Nunca joguei – e vou-lhe ser sincero: nunca visitei um campo de golfe do Grupo Pestana. Acho que aí sou totalmente isento. Aliás, acho que é isso que me faz olhar de uma maneira muito fria e objectiva o negócio do golfe. Agora, reconheço que é uma actividade importante como complemento de hotelaria, reconheço valências do ponto de vista de qualificação do destino e de fidelização e de repetição que são consideráveis. E por aí claramente que tenho o maior interesse em que o negócio do golfe funcione e seja um complemento importante para a actividade turística.

O novo Plano Estratégico para o Turismo vai estar pronto ainda este ano. Qual será o papel do golfe? Terá algum programa especifico ou será inserido numa promoção conjunta?

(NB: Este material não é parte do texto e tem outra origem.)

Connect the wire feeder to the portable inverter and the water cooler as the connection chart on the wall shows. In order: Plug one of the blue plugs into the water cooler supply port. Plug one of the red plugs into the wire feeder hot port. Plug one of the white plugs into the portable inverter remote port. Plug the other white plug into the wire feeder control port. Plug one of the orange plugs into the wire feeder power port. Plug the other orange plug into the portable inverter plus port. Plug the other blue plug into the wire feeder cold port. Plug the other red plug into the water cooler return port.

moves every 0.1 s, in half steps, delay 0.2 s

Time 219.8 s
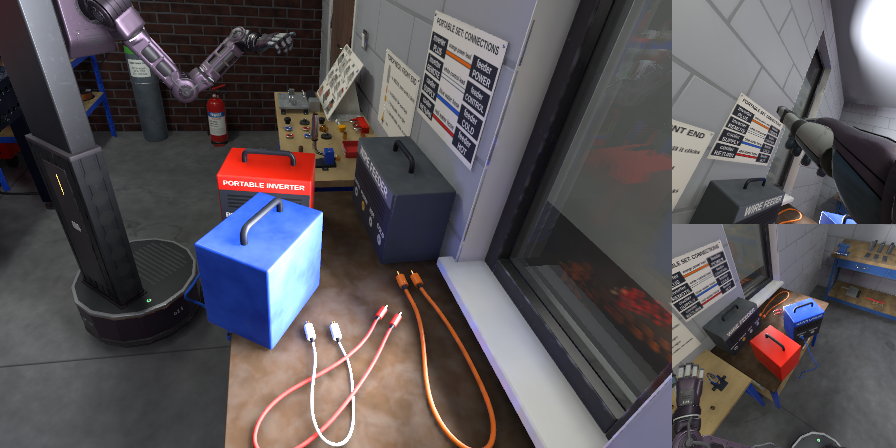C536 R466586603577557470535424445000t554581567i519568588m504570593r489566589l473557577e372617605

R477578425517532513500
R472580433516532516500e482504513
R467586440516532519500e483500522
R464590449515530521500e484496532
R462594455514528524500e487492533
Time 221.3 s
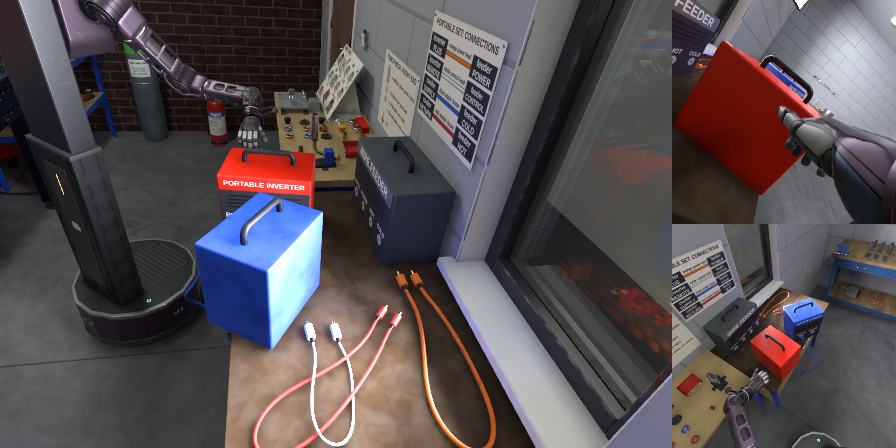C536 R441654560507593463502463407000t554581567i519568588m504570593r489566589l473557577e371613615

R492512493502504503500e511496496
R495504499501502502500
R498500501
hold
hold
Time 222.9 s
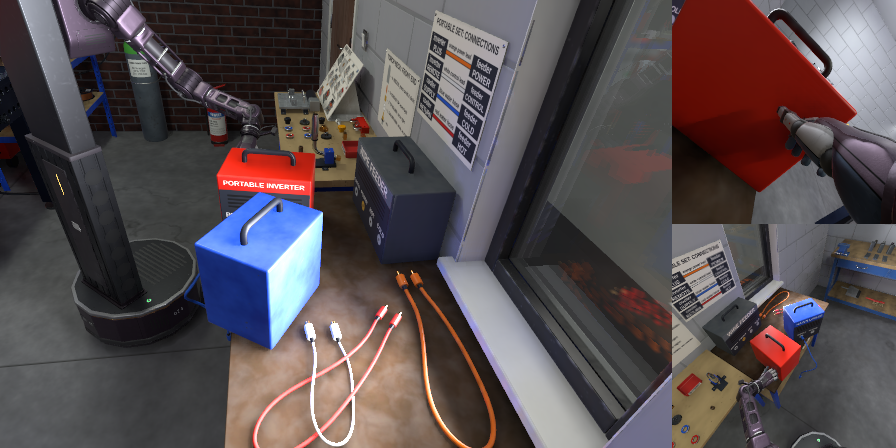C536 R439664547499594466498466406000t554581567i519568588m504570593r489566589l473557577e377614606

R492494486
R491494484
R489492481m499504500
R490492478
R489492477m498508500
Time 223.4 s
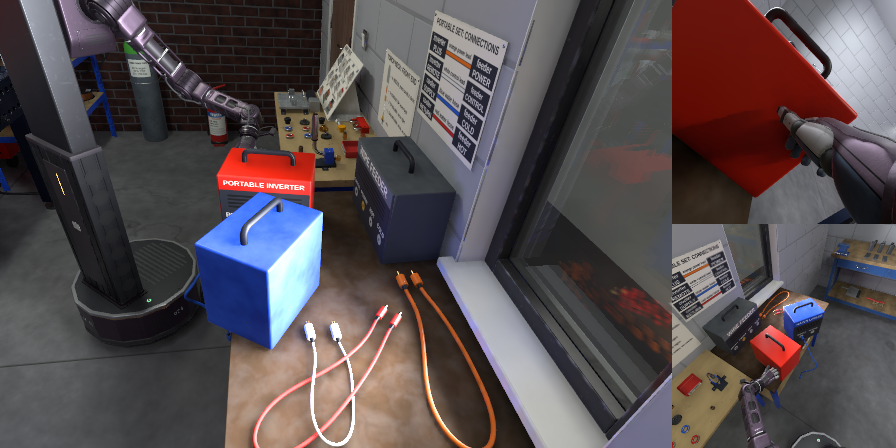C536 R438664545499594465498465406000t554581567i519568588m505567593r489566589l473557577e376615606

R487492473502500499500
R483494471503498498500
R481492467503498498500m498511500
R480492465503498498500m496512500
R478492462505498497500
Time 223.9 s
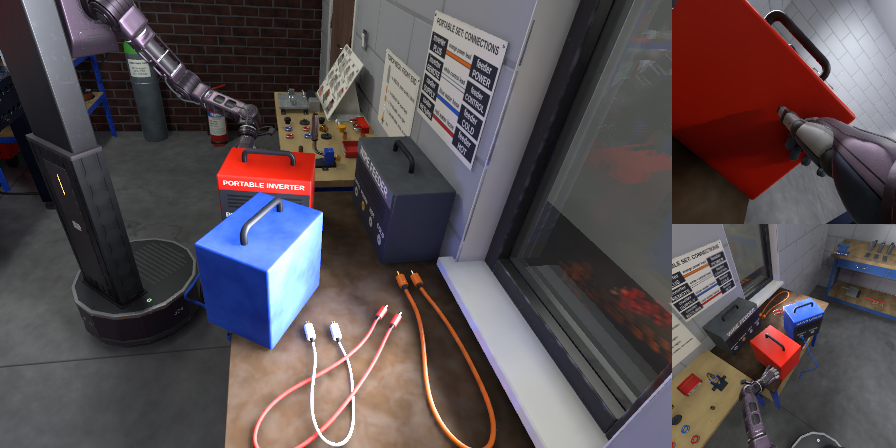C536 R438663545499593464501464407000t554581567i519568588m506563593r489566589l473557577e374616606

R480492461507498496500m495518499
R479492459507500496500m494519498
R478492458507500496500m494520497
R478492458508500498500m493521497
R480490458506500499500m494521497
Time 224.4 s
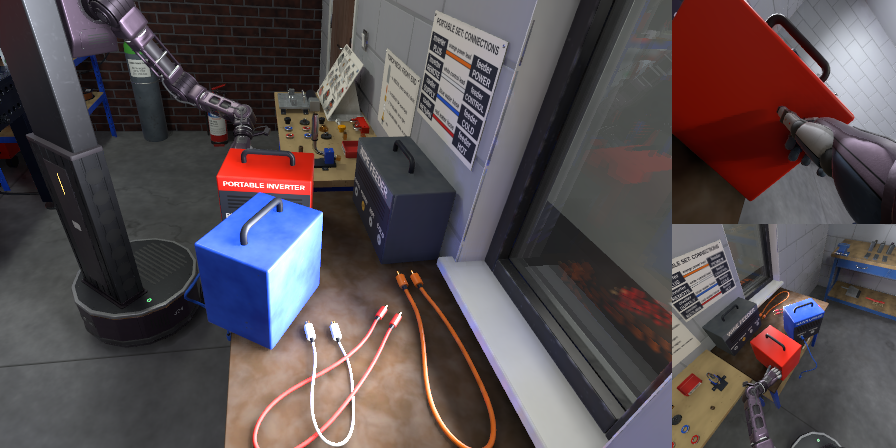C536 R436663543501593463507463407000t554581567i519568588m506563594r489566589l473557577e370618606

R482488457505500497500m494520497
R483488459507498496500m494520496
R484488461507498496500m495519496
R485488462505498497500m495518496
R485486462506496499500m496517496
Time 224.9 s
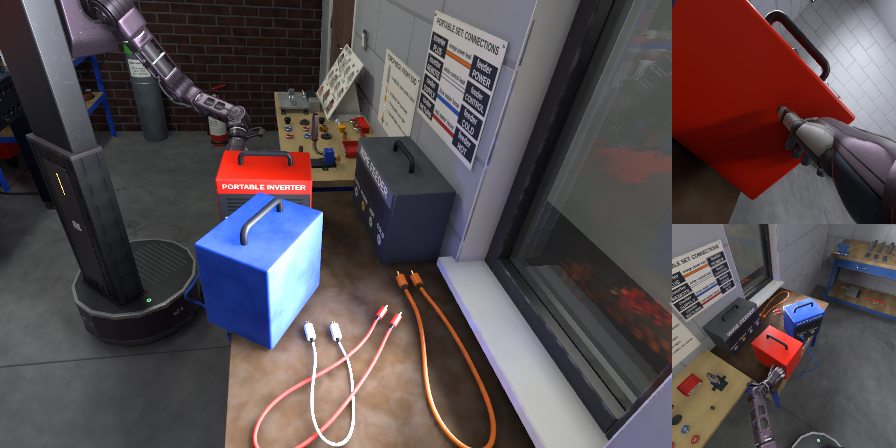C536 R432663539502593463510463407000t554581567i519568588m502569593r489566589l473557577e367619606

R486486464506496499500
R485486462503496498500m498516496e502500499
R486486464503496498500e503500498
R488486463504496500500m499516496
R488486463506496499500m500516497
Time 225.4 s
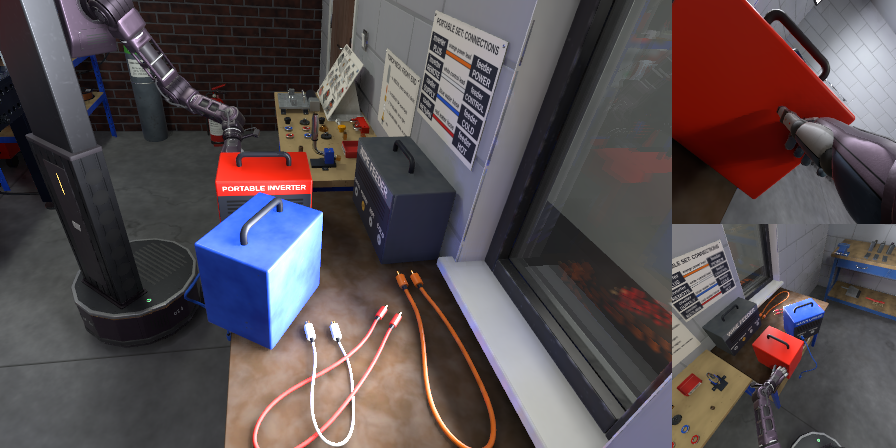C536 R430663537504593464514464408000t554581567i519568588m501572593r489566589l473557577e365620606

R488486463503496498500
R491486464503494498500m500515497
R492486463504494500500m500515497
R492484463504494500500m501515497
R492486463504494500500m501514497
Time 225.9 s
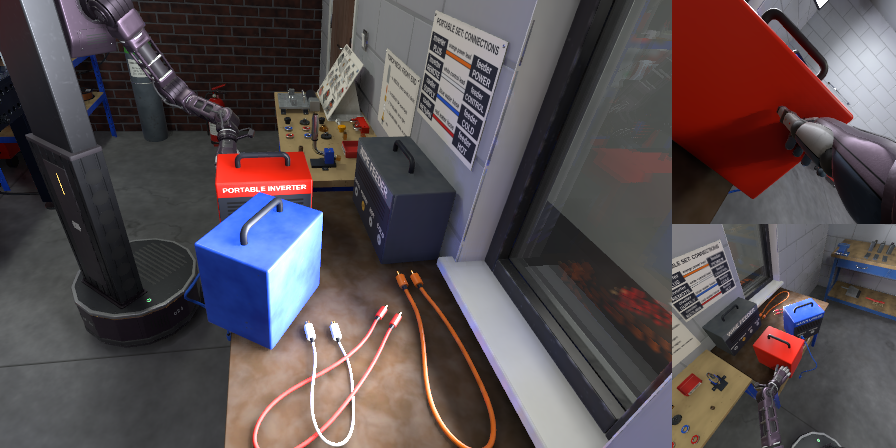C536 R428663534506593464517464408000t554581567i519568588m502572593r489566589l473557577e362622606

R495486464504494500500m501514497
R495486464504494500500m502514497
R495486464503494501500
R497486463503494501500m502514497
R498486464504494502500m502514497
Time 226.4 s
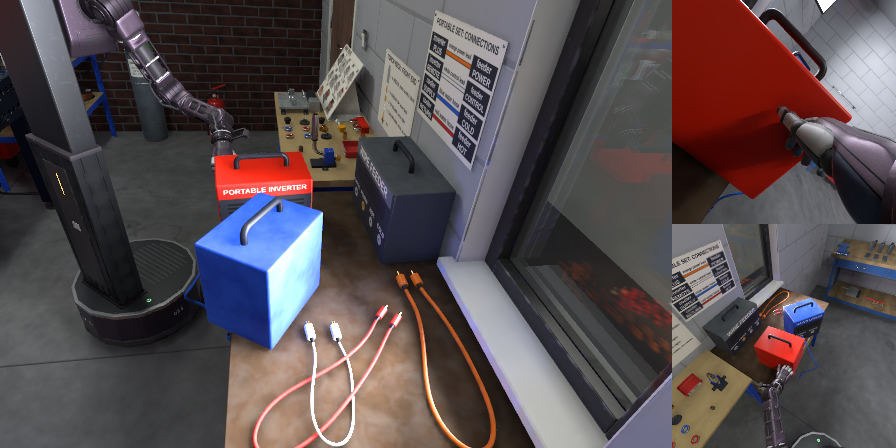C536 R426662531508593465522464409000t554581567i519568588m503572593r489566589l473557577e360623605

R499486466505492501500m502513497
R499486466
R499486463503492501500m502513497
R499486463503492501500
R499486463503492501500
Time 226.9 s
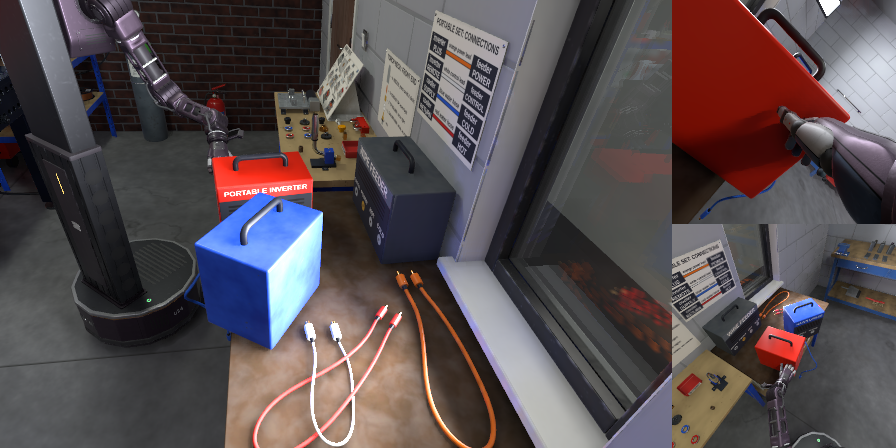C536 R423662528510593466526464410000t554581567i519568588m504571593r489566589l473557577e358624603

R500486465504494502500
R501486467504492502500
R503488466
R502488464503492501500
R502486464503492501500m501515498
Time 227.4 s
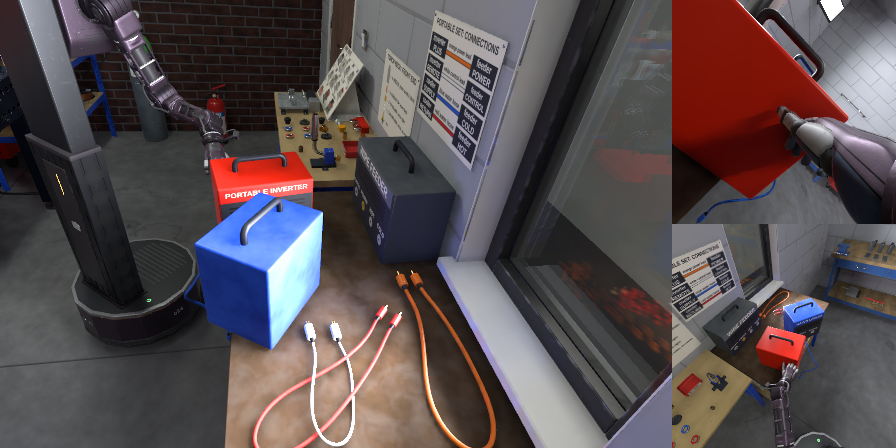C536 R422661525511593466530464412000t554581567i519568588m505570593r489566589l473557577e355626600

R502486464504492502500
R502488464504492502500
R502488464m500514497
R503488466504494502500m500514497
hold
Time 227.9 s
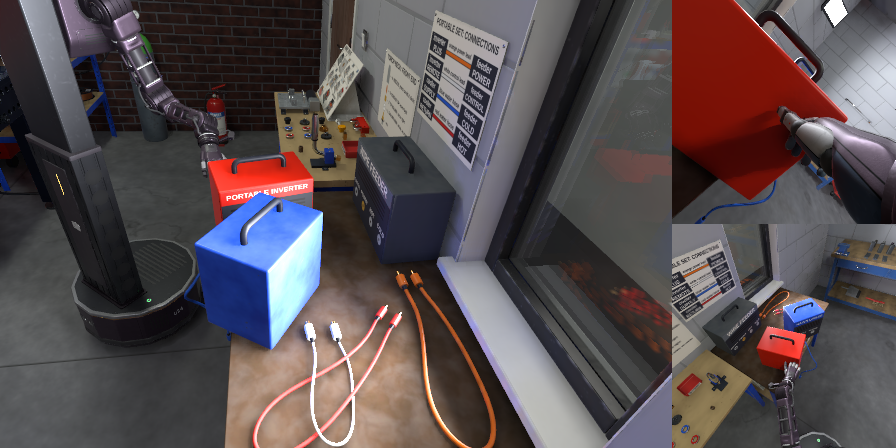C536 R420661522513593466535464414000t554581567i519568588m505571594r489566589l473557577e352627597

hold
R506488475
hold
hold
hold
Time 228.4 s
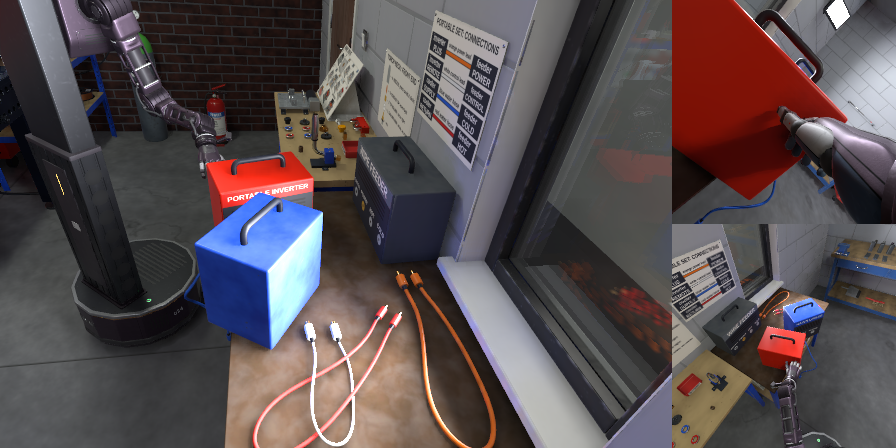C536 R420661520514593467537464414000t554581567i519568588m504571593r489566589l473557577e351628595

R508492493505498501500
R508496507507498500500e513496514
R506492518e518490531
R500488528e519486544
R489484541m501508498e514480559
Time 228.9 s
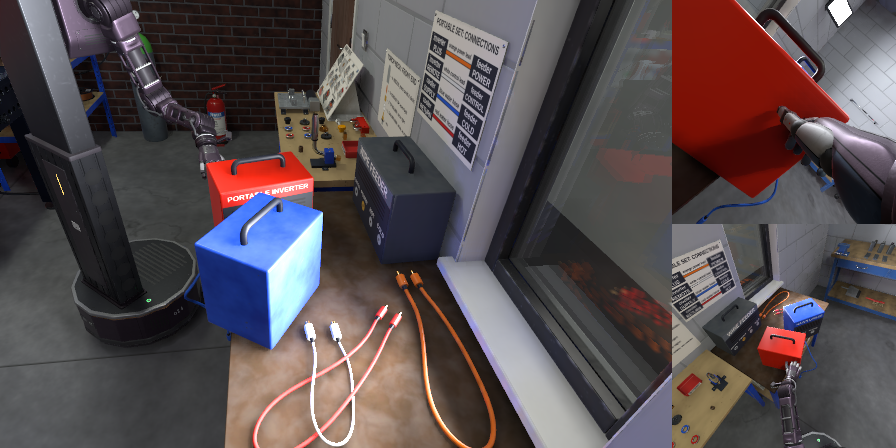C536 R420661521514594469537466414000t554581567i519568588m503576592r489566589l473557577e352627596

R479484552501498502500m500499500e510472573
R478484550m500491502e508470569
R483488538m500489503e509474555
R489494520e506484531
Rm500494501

A estratégia “2027” [como se denomina o Plano Estratégico] está em discussão. Agora… pegando um bocadinho naquilo que eu lhe dizia, o golfe tem todos os atributos para ser uma chave fundamental nestes desafios que nós temos, seja na sazonalidade, seja na complementaridade com o interior, na dispersão pelo território nacional, ou seja, é demasiado importante para ser esquecido nesta estratégia, portanto, obviamente que vai ser considerado, vai ter o seu papel… Veremos depois de que maneira é que implementamos essa estratégia e quais são os planos acção que fazemos para o golfe em particular.